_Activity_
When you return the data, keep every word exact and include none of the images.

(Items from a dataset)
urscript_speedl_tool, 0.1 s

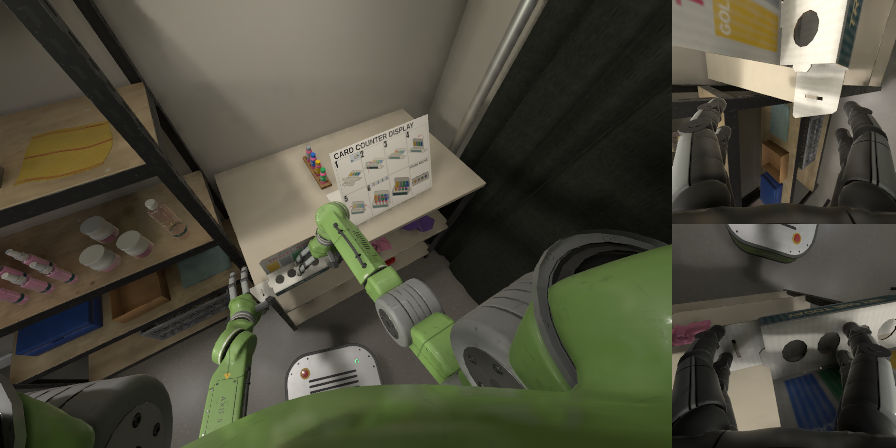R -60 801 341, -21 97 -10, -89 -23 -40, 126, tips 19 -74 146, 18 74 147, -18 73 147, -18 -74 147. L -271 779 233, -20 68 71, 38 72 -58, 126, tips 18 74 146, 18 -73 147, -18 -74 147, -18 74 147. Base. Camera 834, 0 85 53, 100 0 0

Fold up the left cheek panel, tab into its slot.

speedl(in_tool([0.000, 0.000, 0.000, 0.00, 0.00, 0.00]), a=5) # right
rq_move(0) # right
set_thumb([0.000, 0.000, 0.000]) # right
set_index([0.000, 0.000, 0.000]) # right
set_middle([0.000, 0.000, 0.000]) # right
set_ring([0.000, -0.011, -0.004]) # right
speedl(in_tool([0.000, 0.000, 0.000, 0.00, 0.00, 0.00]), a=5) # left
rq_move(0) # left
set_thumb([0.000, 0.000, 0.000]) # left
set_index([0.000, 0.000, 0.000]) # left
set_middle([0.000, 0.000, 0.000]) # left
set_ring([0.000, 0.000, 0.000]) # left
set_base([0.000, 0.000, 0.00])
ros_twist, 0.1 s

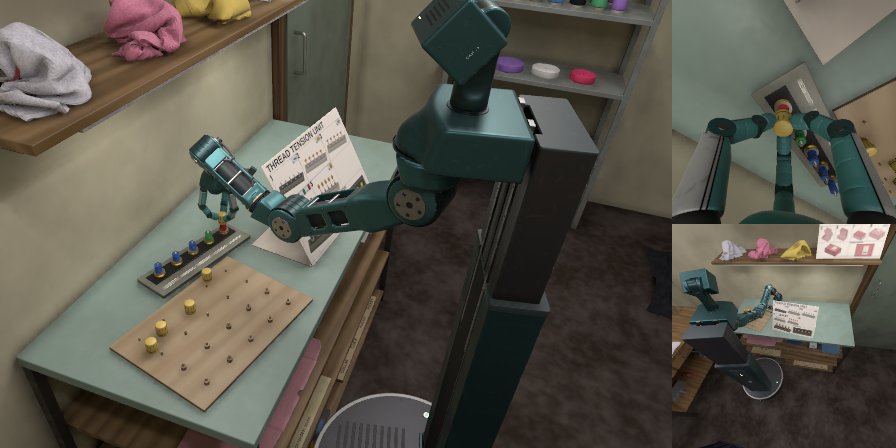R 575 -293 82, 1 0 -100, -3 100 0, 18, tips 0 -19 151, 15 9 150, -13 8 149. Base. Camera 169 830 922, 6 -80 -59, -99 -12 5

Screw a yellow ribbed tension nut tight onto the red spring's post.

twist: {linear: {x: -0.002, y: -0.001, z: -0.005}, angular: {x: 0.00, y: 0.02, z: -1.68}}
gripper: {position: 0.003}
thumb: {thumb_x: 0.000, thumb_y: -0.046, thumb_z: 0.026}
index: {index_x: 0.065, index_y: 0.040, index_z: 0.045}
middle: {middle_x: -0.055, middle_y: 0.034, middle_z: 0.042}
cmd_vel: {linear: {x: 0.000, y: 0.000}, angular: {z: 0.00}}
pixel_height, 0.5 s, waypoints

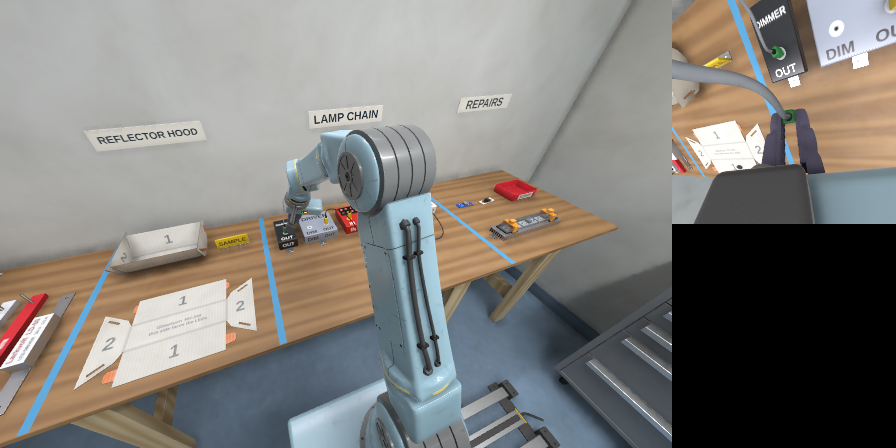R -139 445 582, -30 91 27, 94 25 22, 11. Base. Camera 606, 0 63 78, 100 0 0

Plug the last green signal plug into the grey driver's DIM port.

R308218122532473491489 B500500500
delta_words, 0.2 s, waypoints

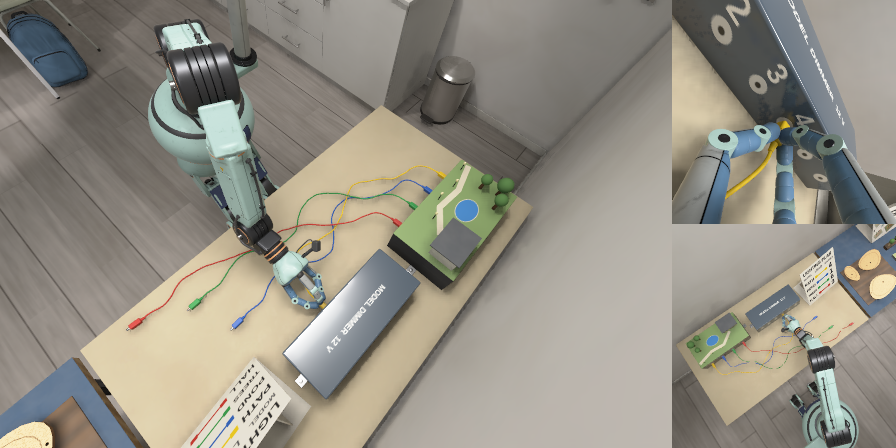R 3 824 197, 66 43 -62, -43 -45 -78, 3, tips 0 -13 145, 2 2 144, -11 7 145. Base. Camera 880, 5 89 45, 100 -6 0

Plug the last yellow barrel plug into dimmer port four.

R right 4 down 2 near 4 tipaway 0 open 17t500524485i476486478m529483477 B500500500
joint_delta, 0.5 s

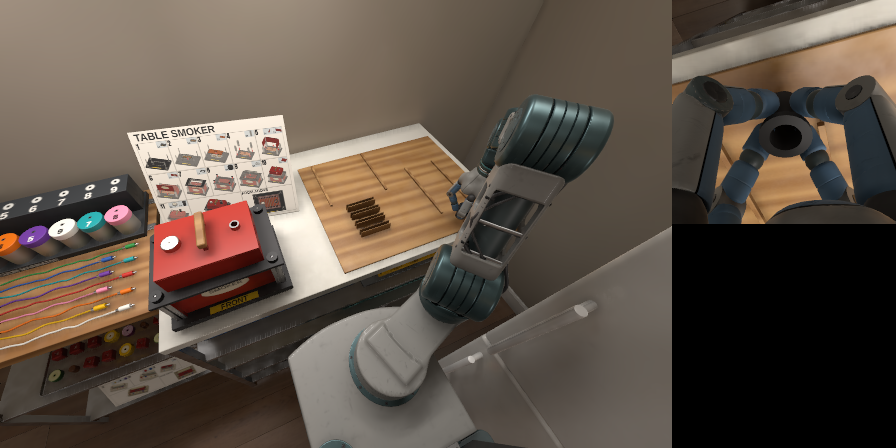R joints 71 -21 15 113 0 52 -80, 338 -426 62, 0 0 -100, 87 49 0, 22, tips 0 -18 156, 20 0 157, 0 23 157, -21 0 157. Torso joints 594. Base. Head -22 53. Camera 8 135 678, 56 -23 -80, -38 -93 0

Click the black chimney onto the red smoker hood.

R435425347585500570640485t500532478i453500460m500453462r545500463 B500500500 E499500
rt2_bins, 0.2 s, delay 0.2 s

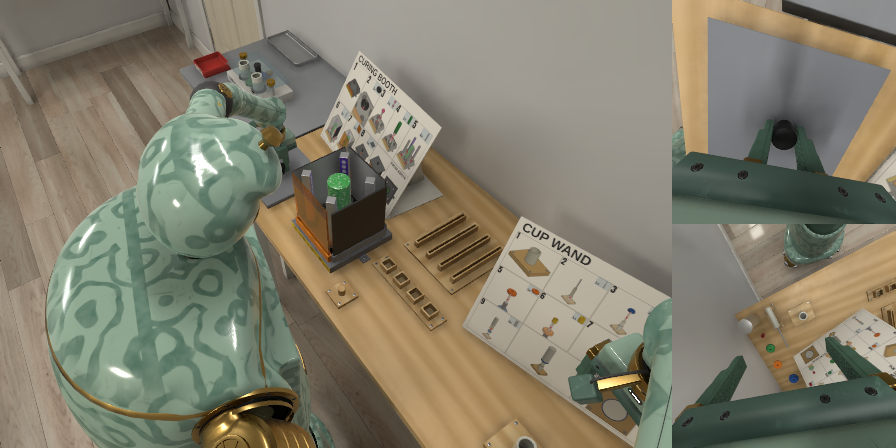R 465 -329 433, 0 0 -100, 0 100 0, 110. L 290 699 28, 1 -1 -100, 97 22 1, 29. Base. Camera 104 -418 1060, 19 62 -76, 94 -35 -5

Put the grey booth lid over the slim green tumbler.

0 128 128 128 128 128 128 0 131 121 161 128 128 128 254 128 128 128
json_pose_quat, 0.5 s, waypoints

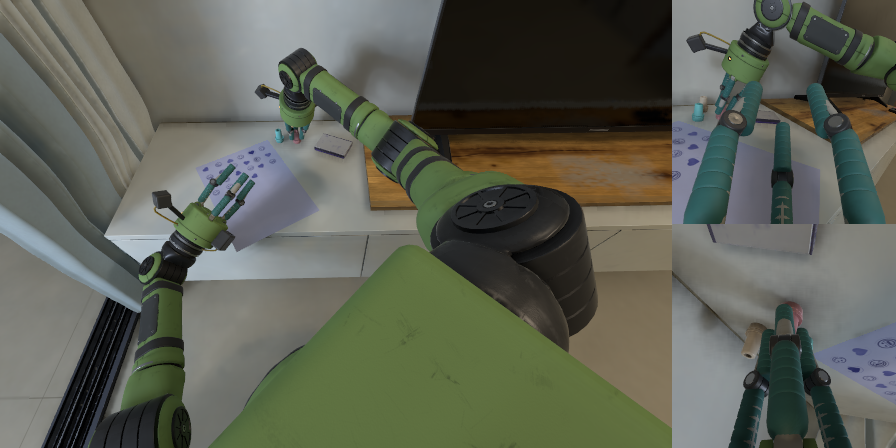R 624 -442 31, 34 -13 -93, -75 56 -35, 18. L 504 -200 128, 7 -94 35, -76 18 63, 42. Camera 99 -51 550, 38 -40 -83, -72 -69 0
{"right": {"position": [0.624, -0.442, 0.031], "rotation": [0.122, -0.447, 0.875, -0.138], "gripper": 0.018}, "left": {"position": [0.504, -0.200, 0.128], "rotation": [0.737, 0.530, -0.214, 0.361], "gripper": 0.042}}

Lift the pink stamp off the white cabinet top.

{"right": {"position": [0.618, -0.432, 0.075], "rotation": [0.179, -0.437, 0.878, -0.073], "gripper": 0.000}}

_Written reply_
urscript_speedl_tool, 0.1 s

R -60 801 341, -21 97 -10, -89 -23 -40, 126, tips 19 -74 146, 18 74 147, -18 73 147, -18 -74 147. L -271 779 233, -20 68 71, 38 72 -58, 126, tips 18 74 146, 18 -73 147, -18 -74 147, -18 74 147. Base. Camera 834, 0 85 53, 100 0 0

Fold up the left cheek panel, tab into its slot.

speedl(in_tool([0.000, 0.000, 0.000, 0.00, 0.00, 0.00]), a=5) # right
rq_move(0) # right
set_thumb([0.000, 0.000, 0.000]) # right
set_index([0.000, 0.000, 0.000]) # right
set_middle([0.000, 0.000, 0.000]) # right
set_ring([0.000, -0.011, -0.004]) # right
speedl(in_tool([0.000, 0.000, 0.000, 0.00, 0.00, 0.00]), a=5) # left
rq_move(0) # left
set_thumb([0.000, 0.000, 0.000]) # left
set_index([0.000, 0.000, 0.000]) # left
set_middle([0.000, 0.000, 0.000]) # left
set_ring([0.000, 0.000, 0.000]) # left
set_base([0.000, 0.000, 0.00])
ros_twist, 0.1 s

R 575 -293 82, 1 0 -100, -3 100 0, 18, tips 0 -19 151, 15 9 150, -13 8 149. Base. Camera 169 830 922, 6 -80 -59, -99 -12 5

Screw a yellow ribbed tension nut tight onto the red spring's post.

twist: {linear: {x: -0.002, y: -0.001, z: -0.005}, angular: {x: 0.00, y: 0.02, z: -1.68}}
gripper: {position: 0.003}
thumb: {thumb_x: 0.000, thumb_y: -0.046, thumb_z: 0.026}
index: {index_x: 0.065, index_y: 0.040, index_z: 0.045}
middle: {middle_x: -0.055, middle_y: 0.034, middle_z: 0.042}
cmd_vel: {linear: {x: 0.000, y: 0.000}, angular: {z: 0.00}}
pixel_height, 0.5 s, waypoints

R -139 445 582, -30 91 27, 94 25 22, 11. Base. Camera 606, 0 63 78, 100 0 0

Plug the last green signal plug into the grey driver's DIM port.

R308218122532473491489 B500500500
delta_words, 0.2 s, waypoints

R 3 824 197, 66 43 -62, -43 -45 -78, 3, tips 0 -13 145, 2 2 144, -11 7 145. Base. Camera 880, 5 89 45, 100 -6 0

Plug the last yellow barrel plug into dimmer port four.

R right 4 down 2 near 4 tipaway 0 open 17t500524485i476486478m529483477 B500500500
joint_delta, 0.5 s

R joints 71 -21 15 113 0 52 -80, 338 -426 62, 0 0 -100, 87 49 0, 22, tips 0 -18 156, 20 0 157, 0 23 157, -21 0 157. Torso joints 594. Base. Head -22 53. Camera 8 135 678, 56 -23 -80, -38 -93 0

Click the black chimney onto the red smoker hood.

R435425347585500570640485t500532478i453500460m500453462r545500463 B500500500 E499500
rt2_bins, 0.2 s, delay 0.2 s

R 465 -329 433, 0 0 -100, 0 100 0, 110. L 290 699 28, 1 -1 -100, 97 22 1, 29. Base. Camera 104 -418 1060, 19 62 -76, 94 -35 -5

Put the grey booth lid over the slim green tumbler.

0 128 128 128 128 128 128 0 131 121 161 128 128 128 254 128 128 128
json_pose_quat, 0.5 s, waypoints

R 624 -442 31, 34 -13 -93, -75 56 -35, 18. L 504 -200 128, 7 -94 35, -76 18 63, 42. Camera 99 -51 550, 38 -40 -83, -72 -69 0
{"right": {"position": [0.624, -0.442, 0.031], "rotation": [0.122, -0.447, 0.875, -0.138], "gripper": 0.018}, "left": {"position": [0.504, -0.200, 0.128], "rotation": [0.737, 0.530, -0.214, 0.361], "gripper": 0.042}}

Lift the pink stamp off the white cabinet top.

{"right": {"position": [0.618, -0.432, 0.075], "rotation": [0.179, -0.437, 0.878, -0.073], "gripper": 0.000}}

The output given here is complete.